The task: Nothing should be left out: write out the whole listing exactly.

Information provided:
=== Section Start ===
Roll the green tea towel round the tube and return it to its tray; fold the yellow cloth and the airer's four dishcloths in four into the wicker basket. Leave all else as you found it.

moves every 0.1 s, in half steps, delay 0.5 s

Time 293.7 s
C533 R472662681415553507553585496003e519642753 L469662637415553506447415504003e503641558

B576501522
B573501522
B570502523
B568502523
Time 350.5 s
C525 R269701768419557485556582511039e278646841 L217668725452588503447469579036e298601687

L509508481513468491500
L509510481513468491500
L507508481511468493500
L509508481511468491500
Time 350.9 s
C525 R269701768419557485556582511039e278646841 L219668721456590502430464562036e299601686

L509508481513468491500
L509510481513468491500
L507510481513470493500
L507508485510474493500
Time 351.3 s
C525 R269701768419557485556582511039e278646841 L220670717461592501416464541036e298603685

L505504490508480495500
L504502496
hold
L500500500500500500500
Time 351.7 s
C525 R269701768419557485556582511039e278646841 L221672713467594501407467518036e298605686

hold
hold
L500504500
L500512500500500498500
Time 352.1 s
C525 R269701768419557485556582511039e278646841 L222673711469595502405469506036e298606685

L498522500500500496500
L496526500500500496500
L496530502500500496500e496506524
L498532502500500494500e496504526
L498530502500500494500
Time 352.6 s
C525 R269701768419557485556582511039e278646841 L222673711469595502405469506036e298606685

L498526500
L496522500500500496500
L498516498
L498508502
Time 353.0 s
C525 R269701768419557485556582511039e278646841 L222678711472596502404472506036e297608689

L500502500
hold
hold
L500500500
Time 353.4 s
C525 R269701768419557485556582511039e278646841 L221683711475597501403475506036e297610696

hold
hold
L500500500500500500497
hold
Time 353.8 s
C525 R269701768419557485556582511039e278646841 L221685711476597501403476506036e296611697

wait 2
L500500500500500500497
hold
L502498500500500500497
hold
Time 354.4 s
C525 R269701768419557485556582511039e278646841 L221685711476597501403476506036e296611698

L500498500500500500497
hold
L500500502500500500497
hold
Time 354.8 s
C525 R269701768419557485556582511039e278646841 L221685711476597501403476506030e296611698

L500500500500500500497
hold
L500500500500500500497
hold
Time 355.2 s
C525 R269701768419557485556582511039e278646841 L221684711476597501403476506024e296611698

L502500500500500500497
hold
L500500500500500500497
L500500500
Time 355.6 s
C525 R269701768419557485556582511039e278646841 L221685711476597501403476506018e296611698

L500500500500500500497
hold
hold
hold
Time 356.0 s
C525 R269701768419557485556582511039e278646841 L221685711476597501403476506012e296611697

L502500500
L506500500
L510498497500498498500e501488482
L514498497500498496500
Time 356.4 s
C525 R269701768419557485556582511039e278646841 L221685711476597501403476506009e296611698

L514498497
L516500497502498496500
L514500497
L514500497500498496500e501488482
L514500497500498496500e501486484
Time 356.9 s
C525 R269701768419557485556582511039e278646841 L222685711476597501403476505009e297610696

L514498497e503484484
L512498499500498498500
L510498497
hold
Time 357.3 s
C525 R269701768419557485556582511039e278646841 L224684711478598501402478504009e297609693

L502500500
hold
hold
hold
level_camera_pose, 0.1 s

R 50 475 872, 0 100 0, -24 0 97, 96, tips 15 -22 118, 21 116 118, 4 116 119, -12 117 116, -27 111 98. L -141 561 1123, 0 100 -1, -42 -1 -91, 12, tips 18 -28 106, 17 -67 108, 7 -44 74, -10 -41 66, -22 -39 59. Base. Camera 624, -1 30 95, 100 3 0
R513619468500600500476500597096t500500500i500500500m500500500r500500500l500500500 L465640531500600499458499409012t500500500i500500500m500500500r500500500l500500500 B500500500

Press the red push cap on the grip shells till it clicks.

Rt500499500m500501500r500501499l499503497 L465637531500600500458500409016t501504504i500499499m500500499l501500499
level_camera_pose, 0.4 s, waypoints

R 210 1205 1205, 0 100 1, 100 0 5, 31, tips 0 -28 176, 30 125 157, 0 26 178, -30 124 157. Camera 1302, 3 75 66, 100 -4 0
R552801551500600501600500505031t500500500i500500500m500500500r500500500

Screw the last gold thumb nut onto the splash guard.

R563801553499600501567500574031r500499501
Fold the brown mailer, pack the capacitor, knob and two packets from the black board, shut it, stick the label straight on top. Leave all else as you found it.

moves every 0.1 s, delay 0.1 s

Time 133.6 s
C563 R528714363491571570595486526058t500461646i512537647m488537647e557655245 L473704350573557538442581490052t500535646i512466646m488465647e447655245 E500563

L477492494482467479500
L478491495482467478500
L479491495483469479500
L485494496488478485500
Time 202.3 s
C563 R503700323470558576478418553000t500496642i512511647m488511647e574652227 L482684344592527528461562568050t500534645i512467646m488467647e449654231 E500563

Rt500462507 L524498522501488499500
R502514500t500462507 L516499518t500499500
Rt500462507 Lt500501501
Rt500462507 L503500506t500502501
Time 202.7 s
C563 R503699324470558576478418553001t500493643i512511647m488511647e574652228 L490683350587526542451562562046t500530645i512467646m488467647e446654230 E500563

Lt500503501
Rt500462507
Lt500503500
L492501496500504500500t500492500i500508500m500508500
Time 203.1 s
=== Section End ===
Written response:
Roll the green tea towel round the tube and return it to its tray; fold the yellow cloth and the airer's four dishcloths in four into the wicker basket. Leave all else as you found it.

moves every 0.1 s, in half steps, delay 0.5 s

Time 293.7 s
C533 R472662681415553507553585496003e519642753 L469662637415553506447415504003e503641558

B576501522
B573501522
B570502523
B568502523
Time 350.5 s
C525 R269701768419557485556582511039e278646841 L217668725452588503447469579036e298601687

L509508481513468491500
L509510481513468491500
L507508481511468493500
L509508481511468491500
Time 350.9 s
C525 R269701768419557485556582511039e278646841 L219668721456590502430464562036e299601686

L509508481513468491500
L509510481513468491500
L507510481513470493500
L507508485510474493500
Time 351.3 s
C525 R269701768419557485556582511039e278646841 L220670717461592501416464541036e298603685

L505504490508480495500
L504502496
hold
L500500500500500500500
Time 351.7 s
C525 R269701768419557485556582511039e278646841 L221672713467594501407467518036e298605686

hold
hold
L500504500
L500512500500500498500
Time 352.1 s
C525 R269701768419557485556582511039e278646841 L222673711469595502405469506036e298606685

L498522500500500496500
L496526500500500496500
L496530502500500496500e496506524
L498532502500500494500e496504526
L498530502500500494500
Time 352.6 s
C525 R269701768419557485556582511039e278646841 L222673711469595502405469506036e298606685

L498526500
L496522500500500496500
L498516498
L498508502
Time 353.0 s
C525 R269701768419557485556582511039e278646841 L222678711472596502404472506036e297608689

L500502500
hold
hold
L500500500
Time 353.4 s
C525 R269701768419557485556582511039e278646841 L221683711475597501403475506036e297610696

hold
hold
L500500500500500500497
hold
Time 353.8 s
C525 R269701768419557485556582511039e278646841 L221685711476597501403476506036e296611697

wait 2
L500500500500500500497
hold
L502498500500500500497
hold
Time 354.4 s
C525 R269701768419557485556582511039e278646841 L221685711476597501403476506036e296611698

L500498500500500500497
hold
L500500502500500500497
hold
Time 354.8 s
C525 R269701768419557485556582511039e278646841 L221685711476597501403476506030e296611698

L500500500500500500497
hold
L500500500500500500497
hold
Time 355.2 s
C525 R269701768419557485556582511039e278646841 L221684711476597501403476506024e296611698

L502500500500500500497
hold
L500500500500500500497
L500500500
Time 355.6 s
C525 R269701768419557485556582511039e278646841 L221685711476597501403476506018e296611698

L500500500500500500497
hold
hold
hold
Time 356.0 s
C525 R269701768419557485556582511039e278646841 L221685711476597501403476506012e296611697

L502500500
L506500500
L510498497500498498500e501488482
L514498497500498496500
Time 356.4 s
C525 R269701768419557485556582511039e278646841 L221685711476597501403476506009e296611698

L514498497
L516500497502498496500
L514500497
L514500497500498496500e501488482
L514500497500498496500e501486484
Time 356.9 s
C525 R269701768419557485556582511039e278646841 L222685711476597501403476505009e297610696

L514498497e503484484
L512498499500498498500
L510498497
hold
Time 357.3 s
C525 R269701768419557485556582511039e278646841 L224684711478598501402478504009e297609693

L502500500
hold
hold
hold
level_camera_pose, 0.1 s

R 50 475 872, 0 100 0, -24 0 97, 96, tips 15 -22 118, 21 116 118, 4 116 119, -12 117 116, -27 111 98. L -141 561 1123, 0 100 -1, -42 -1 -91, 12, tips 18 -28 106, 17 -67 108, 7 -44 74, -10 -41 66, -22 -39 59. Base. Camera 624, -1 30 95, 100 3 0
R513619468500600500476500597096t500500500i500500500m500500500r500500500l500500500 L465640531500600499458499409012t500500500i500500500m500500500r500500500l500500500 B500500500

Press the red push cap on the grip shells till it clicks.

Rt500499500m500501500r500501499l499503497 L465637531500600500458500409016t501504504i500499499m500500499l501500499
level_camera_pose, 0.4 s, waypoints

R 210 1205 1205, 0 100 1, 100 0 5, 31, tips 0 -28 176, 30 125 157, 0 26 178, -30 124 157. Camera 1302, 3 75 66, 100 -4 0
R552801551500600501600500505031t500500500i500500500m500500500r500500500

Screw the last gold thumb nut onto the splash guard.

R563801553499600501567500574031r500499501
Fold the brown mailer, pack the capacitor, knob and two packets from the black board, shut it, stick the label straight on top. Leave all else as you found it.

moves every 0.1 s, delay 0.1 s

Time 133.6 s
C563 R528714363491571570595486526058t500461646i512537647m488537647e557655245 L473704350573557538442581490052t500535646i512466646m488465647e447655245 E500563

L477492494482467479500
L478491495482467478500
L479491495483469479500
L485494496488478485500
Time 202.3 s
C563 R503700323470558576478418553000t500496642i512511647m488511647e574652227 L482684344592527528461562568050t500534645i512467646m488467647e449654231 E500563

Rt500462507 L524498522501488499500
R502514500t500462507 L516499518t500499500
Rt500462507 Lt500501501
Rt500462507 L503500506t500502501
Time 202.7 s
C563 R503699324470558576478418553001t500493643i512511647m488511647e574652228 L490683350587526542451562562046t500530645i512467646m488467647e446654230 E500563

Lt500503501
Rt500462507
Lt500503500
L492501496500504500500t500492500i500508500m500508500
Time 203.1 s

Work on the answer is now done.